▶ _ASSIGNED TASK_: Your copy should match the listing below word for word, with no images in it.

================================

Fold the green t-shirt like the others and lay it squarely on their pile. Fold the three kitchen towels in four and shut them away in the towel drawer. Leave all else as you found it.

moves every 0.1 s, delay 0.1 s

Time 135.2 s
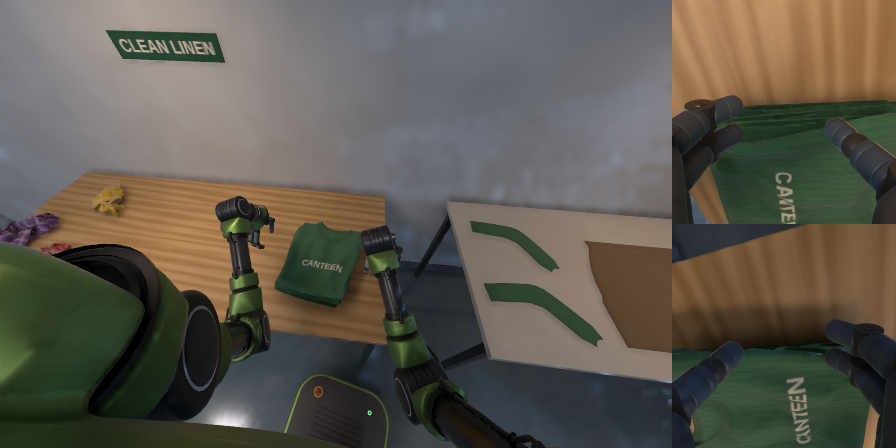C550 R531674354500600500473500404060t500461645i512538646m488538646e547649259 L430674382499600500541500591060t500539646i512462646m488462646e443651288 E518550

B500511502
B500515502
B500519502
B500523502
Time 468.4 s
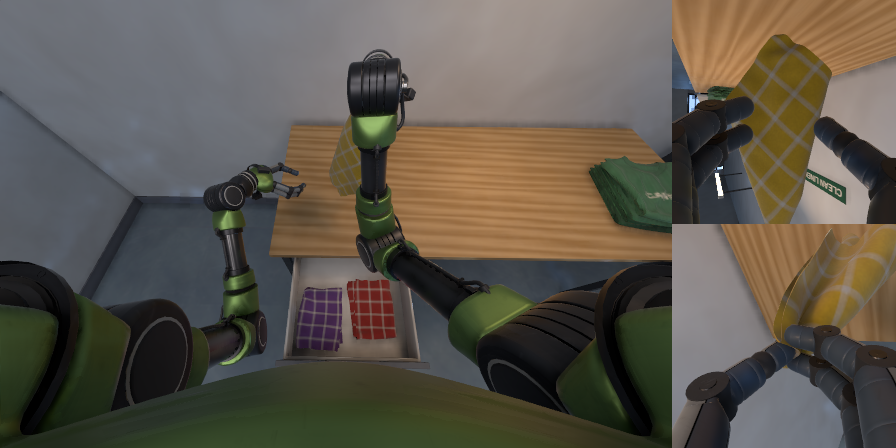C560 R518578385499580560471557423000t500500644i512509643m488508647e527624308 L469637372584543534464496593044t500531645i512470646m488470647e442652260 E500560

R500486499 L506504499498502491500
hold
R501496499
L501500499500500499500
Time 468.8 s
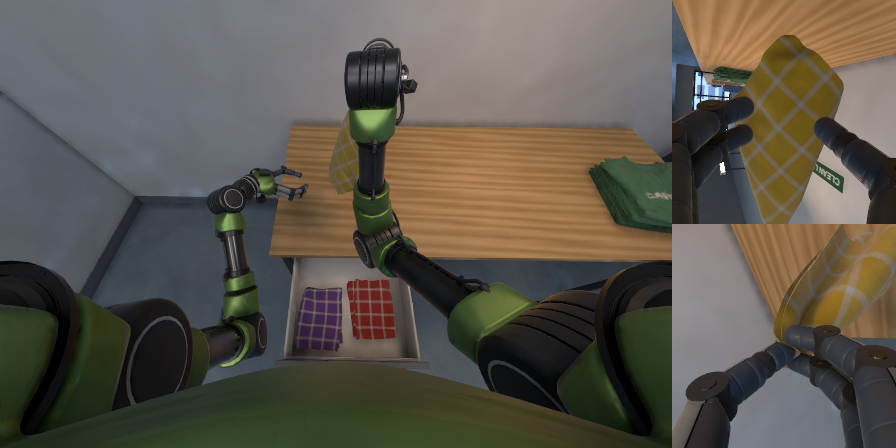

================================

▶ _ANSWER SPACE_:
Fold the green t-shirt like the others and lay it squarely on their pile. Fold the three kitchen towels in four and shut them away in the towel drawer. Leave all else as you found it.

moves every 0.1 s, delay 0.1 s

Time 135.2 s
C550 R531674354500600500473500404060t500461645i512538646m488538646e547649259 L430674382499600500541500591060t500539646i512462646m488462646e443651288 E518550

B500511502
B500515502
B500519502
B500523502
Time 468.4 s
C560 R518578385499580560471557423000t500500644i512509643m488508647e527624308 L469637372584543534464496593044t500531645i512470646m488470647e442652260 E500560

R500486499 L506504499498502491500
hold
R501496499
L501500499500500499500
Time 468.8 s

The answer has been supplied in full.